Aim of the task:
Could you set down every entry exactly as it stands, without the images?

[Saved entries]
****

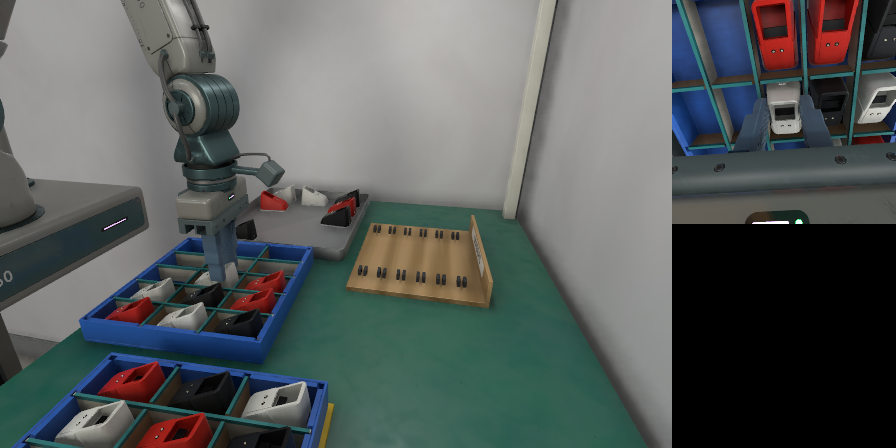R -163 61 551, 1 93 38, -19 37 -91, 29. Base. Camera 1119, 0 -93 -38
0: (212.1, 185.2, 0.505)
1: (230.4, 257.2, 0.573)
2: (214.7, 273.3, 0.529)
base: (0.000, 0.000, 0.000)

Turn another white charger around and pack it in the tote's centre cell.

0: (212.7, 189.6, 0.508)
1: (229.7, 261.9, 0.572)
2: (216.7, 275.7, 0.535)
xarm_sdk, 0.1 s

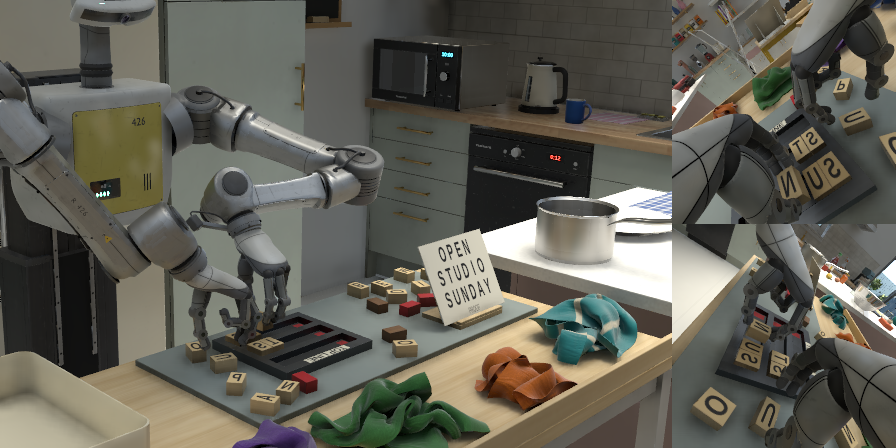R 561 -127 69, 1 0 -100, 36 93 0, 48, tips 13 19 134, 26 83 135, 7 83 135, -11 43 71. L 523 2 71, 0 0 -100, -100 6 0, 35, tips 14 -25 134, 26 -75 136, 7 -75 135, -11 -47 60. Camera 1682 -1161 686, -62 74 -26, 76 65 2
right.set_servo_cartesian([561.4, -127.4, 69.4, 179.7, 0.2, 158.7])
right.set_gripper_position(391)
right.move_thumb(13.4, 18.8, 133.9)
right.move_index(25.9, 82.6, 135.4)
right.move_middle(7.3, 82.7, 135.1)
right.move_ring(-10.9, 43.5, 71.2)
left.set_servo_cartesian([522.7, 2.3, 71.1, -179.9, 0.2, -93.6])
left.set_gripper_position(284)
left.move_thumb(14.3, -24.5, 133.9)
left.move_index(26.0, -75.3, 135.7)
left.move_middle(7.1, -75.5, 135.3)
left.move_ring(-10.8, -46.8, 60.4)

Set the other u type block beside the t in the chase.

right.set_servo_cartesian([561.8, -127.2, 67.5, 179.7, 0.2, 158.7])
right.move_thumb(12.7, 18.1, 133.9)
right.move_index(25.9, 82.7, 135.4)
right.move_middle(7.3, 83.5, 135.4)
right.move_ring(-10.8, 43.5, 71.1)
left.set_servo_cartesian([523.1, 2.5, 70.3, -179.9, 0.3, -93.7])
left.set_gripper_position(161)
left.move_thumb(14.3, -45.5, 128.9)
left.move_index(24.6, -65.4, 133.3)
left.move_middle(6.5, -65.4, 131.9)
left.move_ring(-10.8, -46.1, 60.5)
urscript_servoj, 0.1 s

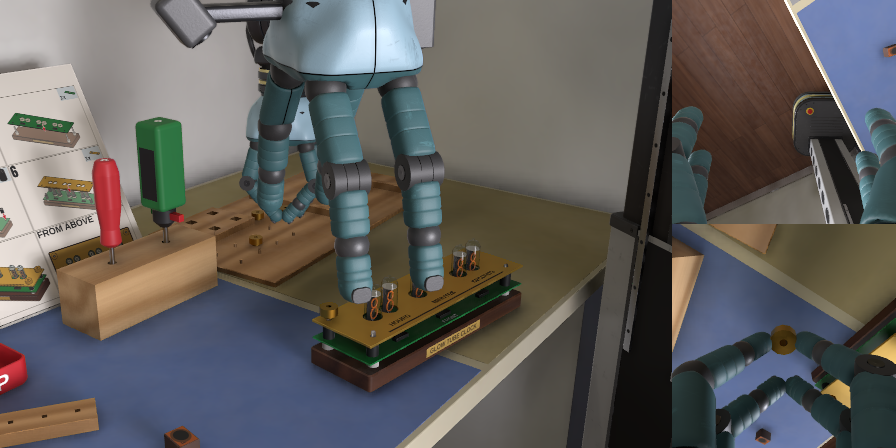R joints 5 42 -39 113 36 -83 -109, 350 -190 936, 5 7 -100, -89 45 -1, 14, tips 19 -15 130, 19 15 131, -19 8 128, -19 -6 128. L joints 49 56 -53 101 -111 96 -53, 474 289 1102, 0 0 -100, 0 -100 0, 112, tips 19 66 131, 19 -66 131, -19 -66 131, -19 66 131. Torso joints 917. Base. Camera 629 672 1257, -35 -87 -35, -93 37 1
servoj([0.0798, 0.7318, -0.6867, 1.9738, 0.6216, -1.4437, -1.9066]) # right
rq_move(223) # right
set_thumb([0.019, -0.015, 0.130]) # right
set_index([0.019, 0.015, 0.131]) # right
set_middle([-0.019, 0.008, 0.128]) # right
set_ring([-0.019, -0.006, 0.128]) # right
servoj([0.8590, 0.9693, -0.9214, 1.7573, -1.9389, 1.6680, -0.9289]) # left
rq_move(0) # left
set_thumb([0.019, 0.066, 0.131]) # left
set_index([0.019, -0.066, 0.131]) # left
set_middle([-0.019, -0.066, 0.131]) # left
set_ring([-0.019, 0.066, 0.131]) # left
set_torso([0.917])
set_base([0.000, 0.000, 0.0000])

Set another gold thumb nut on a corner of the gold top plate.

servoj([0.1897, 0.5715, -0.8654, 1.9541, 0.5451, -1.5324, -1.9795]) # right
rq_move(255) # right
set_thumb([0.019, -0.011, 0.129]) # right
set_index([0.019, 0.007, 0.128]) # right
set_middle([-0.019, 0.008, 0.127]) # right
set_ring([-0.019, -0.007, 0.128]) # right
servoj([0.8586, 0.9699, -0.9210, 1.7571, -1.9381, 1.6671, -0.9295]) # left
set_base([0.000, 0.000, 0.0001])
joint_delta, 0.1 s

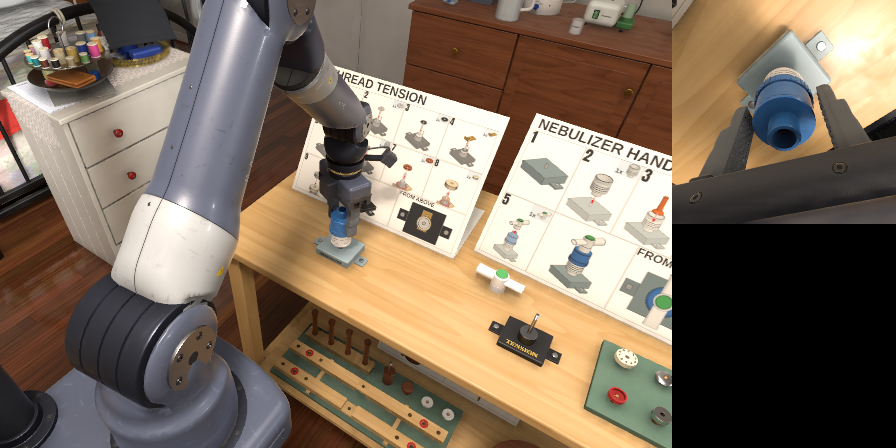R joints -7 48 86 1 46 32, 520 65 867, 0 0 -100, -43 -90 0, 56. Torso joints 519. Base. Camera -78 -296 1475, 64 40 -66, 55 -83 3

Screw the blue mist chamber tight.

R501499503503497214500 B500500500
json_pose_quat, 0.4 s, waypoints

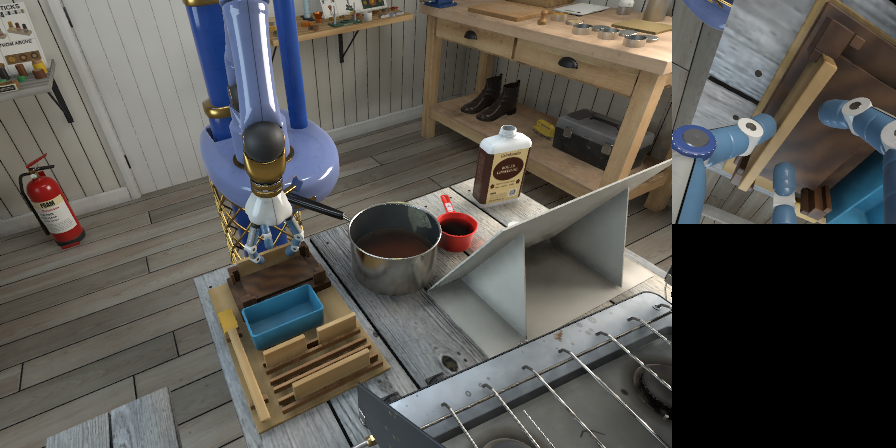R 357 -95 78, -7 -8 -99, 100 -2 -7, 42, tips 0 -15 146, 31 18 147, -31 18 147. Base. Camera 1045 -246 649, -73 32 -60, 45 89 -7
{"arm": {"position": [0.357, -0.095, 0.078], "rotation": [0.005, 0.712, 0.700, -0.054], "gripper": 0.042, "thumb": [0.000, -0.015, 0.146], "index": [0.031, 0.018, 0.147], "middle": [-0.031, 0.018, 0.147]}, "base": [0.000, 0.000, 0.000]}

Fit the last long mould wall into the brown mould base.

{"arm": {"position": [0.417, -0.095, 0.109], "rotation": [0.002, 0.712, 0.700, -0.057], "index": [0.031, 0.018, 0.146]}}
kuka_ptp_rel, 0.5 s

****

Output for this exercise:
R -163 61 551, 1 93 38, -19 37 -91, 29. Base. Camera 1119, 0 -93 -38
0: (212.1, 185.2, 0.505)
1: (230.4, 257.2, 0.573)
2: (214.7, 273.3, 0.529)
base: (0.000, 0.000, 0.000)

Turn another white charger around and pack it in the tote's centre cell.

0: (212.7, 189.6, 0.508)
1: (229.7, 261.9, 0.572)
2: (216.7, 275.7, 0.535)
xarm_sdk, 0.1 s

R 561 -127 69, 1 0 -100, 36 93 0, 48, tips 13 19 134, 26 83 135, 7 83 135, -11 43 71. L 523 2 71, 0 0 -100, -100 6 0, 35, tips 14 -25 134, 26 -75 136, 7 -75 135, -11 -47 60. Camera 1682 -1161 686, -62 74 -26, 76 65 2
right.set_servo_cartesian([561.4, -127.4, 69.4, 179.7, 0.2, 158.7])
right.set_gripper_position(391)
right.move_thumb(13.4, 18.8, 133.9)
right.move_index(25.9, 82.6, 135.4)
right.move_middle(7.3, 82.7, 135.1)
right.move_ring(-10.9, 43.5, 71.2)
left.set_servo_cartesian([522.7, 2.3, 71.1, -179.9, 0.2, -93.6])
left.set_gripper_position(284)
left.move_thumb(14.3, -24.5, 133.9)
left.move_index(26.0, -75.3, 135.7)
left.move_middle(7.1, -75.5, 135.3)
left.move_ring(-10.8, -46.8, 60.4)

Set the other u type block beside the t in the chase.

right.set_servo_cartesian([561.8, -127.2, 67.5, 179.7, 0.2, 158.7])
right.move_thumb(12.7, 18.1, 133.9)
right.move_index(25.9, 82.7, 135.4)
right.move_middle(7.3, 83.5, 135.4)
right.move_ring(-10.8, 43.5, 71.1)
left.set_servo_cartesian([523.1, 2.5, 70.3, -179.9, 0.3, -93.7])
left.set_gripper_position(161)
left.move_thumb(14.3, -45.5, 128.9)
left.move_index(24.6, -65.4, 133.3)
left.move_middle(6.5, -65.4, 131.9)
left.move_ring(-10.8, -46.1, 60.5)
urscript_servoj, 0.1 s

R joints 5 42 -39 113 36 -83 -109, 350 -190 936, 5 7 -100, -89 45 -1, 14, tips 19 -15 130, 19 15 131, -19 8 128, -19 -6 128. L joints 49 56 -53 101 -111 96 -53, 474 289 1102, 0 0 -100, 0 -100 0, 112, tips 19 66 131, 19 -66 131, -19 -66 131, -19 66 131. Torso joints 917. Base. Camera 629 672 1257, -35 -87 -35, -93 37 1
servoj([0.0798, 0.7318, -0.6867, 1.9738, 0.6216, -1.4437, -1.9066]) # right
rq_move(223) # right
set_thumb([0.019, -0.015, 0.130]) # right
set_index([0.019, 0.015, 0.131]) # right
set_middle([-0.019, 0.008, 0.128]) # right
set_ring([-0.019, -0.006, 0.128]) # right
servoj([0.8590, 0.9693, -0.9214, 1.7573, -1.9389, 1.6680, -0.9289]) # left
rq_move(0) # left
set_thumb([0.019, 0.066, 0.131]) # left
set_index([0.019, -0.066, 0.131]) # left
set_middle([-0.019, -0.066, 0.131]) # left
set_ring([-0.019, 0.066, 0.131]) # left
set_torso([0.917])
set_base([0.000, 0.000, 0.0000])

Set another gold thumb nut on a corner of the gold top plate.

servoj([0.1897, 0.5715, -0.8654, 1.9541, 0.5451, -1.5324, -1.9795]) # right
rq_move(255) # right
set_thumb([0.019, -0.011, 0.129]) # right
set_index([0.019, 0.007, 0.128]) # right
set_middle([-0.019, 0.008, 0.127]) # right
set_ring([-0.019, -0.007, 0.128]) # right
servoj([0.8586, 0.9699, -0.9210, 1.7571, -1.9381, 1.6671, -0.9295]) # left
set_base([0.000, 0.000, 0.0001])
joint_delta, 0.1 s

R joints -7 48 86 1 46 32, 520 65 867, 0 0 -100, -43 -90 0, 56. Torso joints 519. Base. Camera -78 -296 1475, 64 40 -66, 55 -83 3

Screw the blue mist chamber tight.

R501499503503497214500 B500500500
json_pose_quat, 0.4 s, waypoints

R 357 -95 78, -7 -8 -99, 100 -2 -7, 42, tips 0 -15 146, 31 18 147, -31 18 147. Base. Camera 1045 -246 649, -73 32 -60, 45 89 -7
{"arm": {"position": [0.357, -0.095, 0.078], "rotation": [0.005, 0.712, 0.700, -0.054], "gripper": 0.042, "thumb": [0.000, -0.015, 0.146], "index": [0.031, 0.018, 0.147], "middle": [-0.031, 0.018, 0.147]}, "base": [0.000, 0.000, 0.000]}

Fit the last long mould wall into the brown mould base.

{"arm": {"position": [0.417, -0.095, 0.109], "rotation": [0.002, 0.712, 0.700, -0.057], "index": [0.031, 0.018, 0.146]}}
kuka_ptp_rel, 0.5 s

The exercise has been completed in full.